On top of the natural concern to protect your own children, we also have to face the issues surrounding adoption - do we want the birth parents of the children to be able to easily find them? In the early days I was reluctant to even share their gender and age out of paranoia that some huge search would be going on. It’s easy to forget the reasons most children end up in care - the same reasons that nobody will be searching for them.

On more than one occasion we have had to ask friends and family to retract photos from public forums with our children in. It’s not been easy at all.

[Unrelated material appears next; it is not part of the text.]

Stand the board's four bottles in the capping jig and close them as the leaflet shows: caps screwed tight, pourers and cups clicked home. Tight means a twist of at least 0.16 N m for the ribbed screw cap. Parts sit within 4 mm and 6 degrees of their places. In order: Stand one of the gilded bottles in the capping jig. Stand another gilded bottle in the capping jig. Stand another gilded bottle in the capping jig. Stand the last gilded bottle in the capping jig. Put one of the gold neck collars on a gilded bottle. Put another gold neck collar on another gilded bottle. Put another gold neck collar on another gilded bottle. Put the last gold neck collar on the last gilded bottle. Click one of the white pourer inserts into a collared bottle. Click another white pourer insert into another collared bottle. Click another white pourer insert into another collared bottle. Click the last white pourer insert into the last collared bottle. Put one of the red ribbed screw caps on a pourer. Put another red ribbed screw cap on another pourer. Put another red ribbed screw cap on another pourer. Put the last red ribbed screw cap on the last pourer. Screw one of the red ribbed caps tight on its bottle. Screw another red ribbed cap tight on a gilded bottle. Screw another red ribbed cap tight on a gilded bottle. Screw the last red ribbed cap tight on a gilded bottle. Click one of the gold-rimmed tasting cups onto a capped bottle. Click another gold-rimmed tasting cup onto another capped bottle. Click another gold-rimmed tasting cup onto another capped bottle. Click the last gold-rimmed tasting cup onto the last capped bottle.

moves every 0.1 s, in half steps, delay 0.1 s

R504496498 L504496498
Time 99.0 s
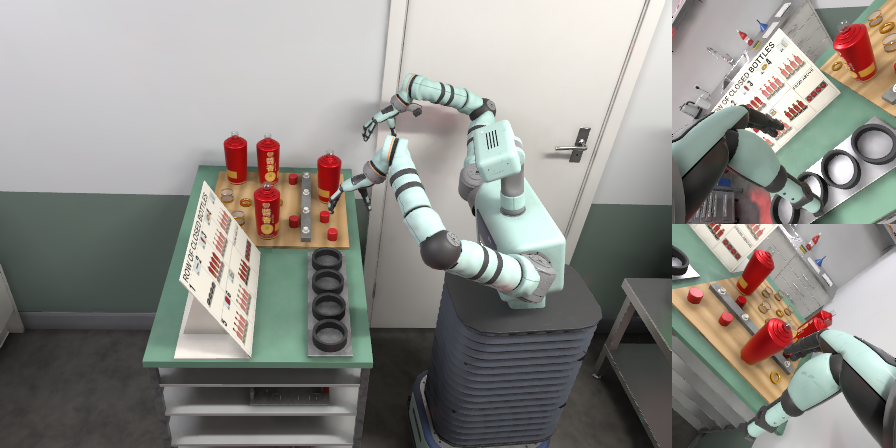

I’m guessing as the next year or two rolls on, we will become more relaxed. Little by little we will let those outside of our closest friends learn more about our little charges, and share a little more in our great adventure together.

The time before children entered our lives seems very distant now. It would be wrong to say that we don’t miss the independence and freedom we once had - we do. Going shopping on our own has become a rare luxury that lands the other with a tiresome tug-of-war between the attention fighting antics of the children. Having a night out requires military planning, timing, and the coordinating skills of a project manager. While it sounds funny, when you’re in the thick of it, it’s not.

There is another side to our chosen situation though. A side where small voices shout “Daddy’s Home!” in exploding tones as I walk through the back door. Where I am left for Dead at the sound of the front door when Mum has been to the corner shop - who is then bundled to the floor with hugged legs. There are the weekend mornings when little faces appear around the bedroom door, and uncertain little people climb onto the bed for a cuddle before heading downstairs for breakfast with Dad. There are the little victories, the things they learn, the paintings, the drawings, marking their height on the wall, and a thousand other things.

It’s hard to describe to those without children not only the immense impact they have upon your life, but also the payoff. How do you describe the pride you feel when a little girl who can only just recognise foam letters in the bath manages to spell her entire name with them while you are fetching towels? Or when her older sister peddles her bike for the first time, and turns ecstatically to you screaming “did you see! did you see!”. Or when the youngest manages to go through the night without an accident, and proudly stands next to her bed in the morning proclaiming “look Dad - no wee!”